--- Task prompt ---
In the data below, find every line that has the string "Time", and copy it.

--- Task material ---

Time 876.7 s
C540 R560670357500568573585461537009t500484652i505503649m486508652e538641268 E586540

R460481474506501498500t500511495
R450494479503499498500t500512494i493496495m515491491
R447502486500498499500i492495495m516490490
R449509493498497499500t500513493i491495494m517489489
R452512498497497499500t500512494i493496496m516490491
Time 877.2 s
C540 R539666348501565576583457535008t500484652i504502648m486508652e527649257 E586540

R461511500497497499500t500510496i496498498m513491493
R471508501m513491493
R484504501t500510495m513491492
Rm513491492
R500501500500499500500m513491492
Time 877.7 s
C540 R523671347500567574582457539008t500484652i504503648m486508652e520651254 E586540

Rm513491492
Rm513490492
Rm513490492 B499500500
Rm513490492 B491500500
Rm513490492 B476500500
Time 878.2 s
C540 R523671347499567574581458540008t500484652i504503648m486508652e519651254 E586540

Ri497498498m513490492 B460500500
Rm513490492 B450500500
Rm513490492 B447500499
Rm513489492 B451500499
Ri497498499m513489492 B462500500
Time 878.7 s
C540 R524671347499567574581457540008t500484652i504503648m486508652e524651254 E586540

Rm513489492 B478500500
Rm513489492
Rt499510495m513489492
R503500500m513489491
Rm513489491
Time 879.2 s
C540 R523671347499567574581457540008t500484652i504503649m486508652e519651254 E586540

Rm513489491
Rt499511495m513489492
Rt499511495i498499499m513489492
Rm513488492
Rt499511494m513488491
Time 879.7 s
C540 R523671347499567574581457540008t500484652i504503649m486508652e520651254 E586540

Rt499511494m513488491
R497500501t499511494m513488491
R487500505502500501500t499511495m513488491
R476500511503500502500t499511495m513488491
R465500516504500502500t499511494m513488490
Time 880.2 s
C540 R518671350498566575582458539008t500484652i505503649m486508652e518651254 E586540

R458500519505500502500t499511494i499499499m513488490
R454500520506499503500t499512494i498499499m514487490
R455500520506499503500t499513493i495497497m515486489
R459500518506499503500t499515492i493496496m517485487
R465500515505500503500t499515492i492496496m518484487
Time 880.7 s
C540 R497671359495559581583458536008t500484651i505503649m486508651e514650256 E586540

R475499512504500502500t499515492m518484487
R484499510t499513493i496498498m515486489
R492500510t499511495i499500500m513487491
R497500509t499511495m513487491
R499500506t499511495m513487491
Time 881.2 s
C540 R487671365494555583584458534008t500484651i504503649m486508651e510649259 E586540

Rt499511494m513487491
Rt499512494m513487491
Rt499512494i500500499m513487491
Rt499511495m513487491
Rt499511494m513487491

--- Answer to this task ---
Time 876.7 s
Time 877.2 s
Time 877.7 s
Time 878.2 s
Time 878.7 s
Time 879.2 s
Time 879.7 s
Time 880.2 s
Time 880.7 s
Time 881.2 s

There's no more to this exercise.